Anteontem, disse-me meu amigo Thomas Veiga, fui ao cinema com minha namorada. Ela desejava já há alguns dias assistir a um filme xaroposo que estava sendo exibido e cumpria-me a obrigação – muito menos que prazer – de acompanhá-la, já que não pude dissuadi-la. Quase sempre me divirto muito com esses filmes xaroposos, esquematizadíssimos, e enquanto ela chora de se acabar, eu rio que me acabo. O cinema estava vazio, éramos sete espectadores, talvez houvesse mais, mas estes me bastam. Duas jovens e um mancebo sentaram-se na fileira atrás de nós e um casal de belas meninas sentou-se logo abaixo, creio que a umas três fileiras – distância suficiente para que ouvíssemos os estalos líquidos de seus beijos. Muito que bem, o filme foi exibido, num dado momento minha namorada e os espectadores atrás de nós caíram no choro e o casal de belas meninas, aproveitando que o filme era mesmo de amargar, caíram numa bolinação divertidíssima – para mim, foi a melhor parte do filme. Quanto a mim, aguentei firme o tranco, o que equivale dizer que, não tendo chorado, também não ri, para não ofender a ninguém nem parecer desrespeitoso com a dor alheia.
The end. Porque não é essa a história que ele desejava me contar. Era bem outra. E aconteceu antes do inapetente prato principal.
Deixe-me, prosseguiu Thomas, lembrar uma coisa: pouco antes, enquanto minha namorada e eu devorávamos peixe cru e outras iguarias sob os auspícios de uma coca-cola, essa poderosa ignomínia líquida a que nem sempre conseguimos resistir, eu evocava a lembrança do livro de Lima Barreto, Recordações do escrivão Isaías Caminha, para dizer a ela que se Lima Barreto fosse branco, seu destino literário seria bem outro. E que se a África fosse branca e rica, não estaria sucumbindo ao HIV e agora a uma perigosa epidemia de ebola sob a indiferença das grandes nações do mundo. E que havia bolivianos pagando de escravos em São Paulo, e blá-blá-blá.
(Que vergonha me dava expressar a minha revolta com a boca cheia de sushi... Mas se mesmo Danton, um revolucionário de verdade, apreciava a mesa, e a mesa farta, por que não poderia eu expressar-me enquanto me alimentava tão frugalmente?

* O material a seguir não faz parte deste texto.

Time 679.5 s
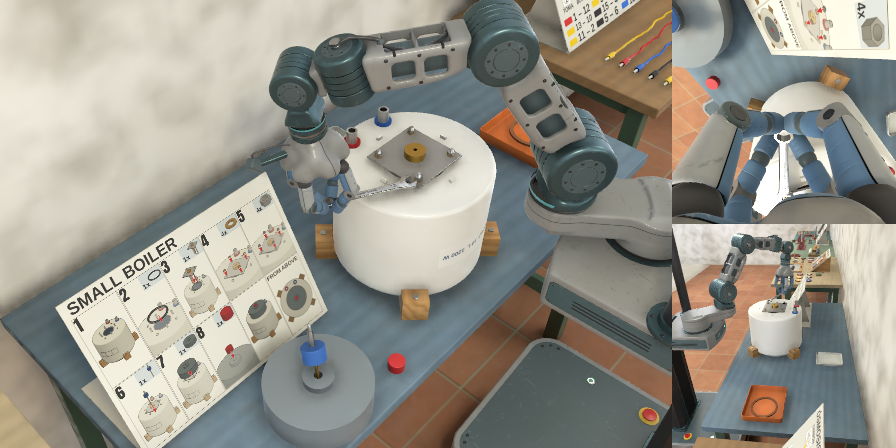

Ah, por favor, meu caro, creia-me, acredito na sinceridade tanto quanto na inércia do brasileiro cordial.)
Eis o que me esperava, encaminhava-se o meu amigo:
Sentado confortavelmente em minha cadeira do sofisticado cinema, julgava estar ali para me divertir, me comover – nem seria o caso em se tratando do tal filme a que me referi no início –, passar noventa minutos agradavelmente e tal. Coisa a que todo mortal tem direito. Em vez disso, antes da exibição do prato principal, fui submetido a um torturante curta em forma de desenho animado de última geração. Vou lhe contar a coisa:
Num mundo futurista ia ser disputado um grande campeonato de futebol. Grandes craques, desses que ganham um salário tão irreal quanto um gari, estavam sendo clonados, clones perfeitos, geniais na arte da bola, coisa de louco. Resultado: os clones dos craques colocaram os verdadeiros craques no chinelo – ou na chuteira, como queira. Eis que aí aparece um catalisador, um sujeito genial com a cara de um tal Ronaldinho Fenômeno (acalme-se, não precisa tirar as crianças da sala) e com palavras de ânimo muito poéticas – vocês podem, vocês conseguem, coisas do gênero – incita os craques a seu reunir para derrotar o time de clones. O resto é previsível, claro, o time de craques, depois de sofrer as mais previsíveis humilhações em campo, detona o time de clones a dois segundos do final. E o tal filmeco – mais de cinco minutos, quase dez, talvez – apresenta seu patrocinador: Nike.
Nesse ponto meu amigo Thomas parecia indeciso, era como se revivesse um momento de choque. Por fim de alguns instantes, concluiu-me, afinal, a historieta que me vinha contando com esse diálogo ocorrido logo após a exibição do tal curta.
– Esse filme é uma vergonha – ponderou o rapagão que estava entre as meninas na fileira de trás.
– Por quê? Tão bonitinho – ouviu-se uma voz manhosa.
– Não posso ver um filme patrocinado pela Nike: eles escravizam asiáticos em águas não territoriais.
– Ah, cale a boca – disse a outra. – Vamos combinar que todo mundo tem um tênis dessa marca e tá nem aí. Olha só, o filme vai começar.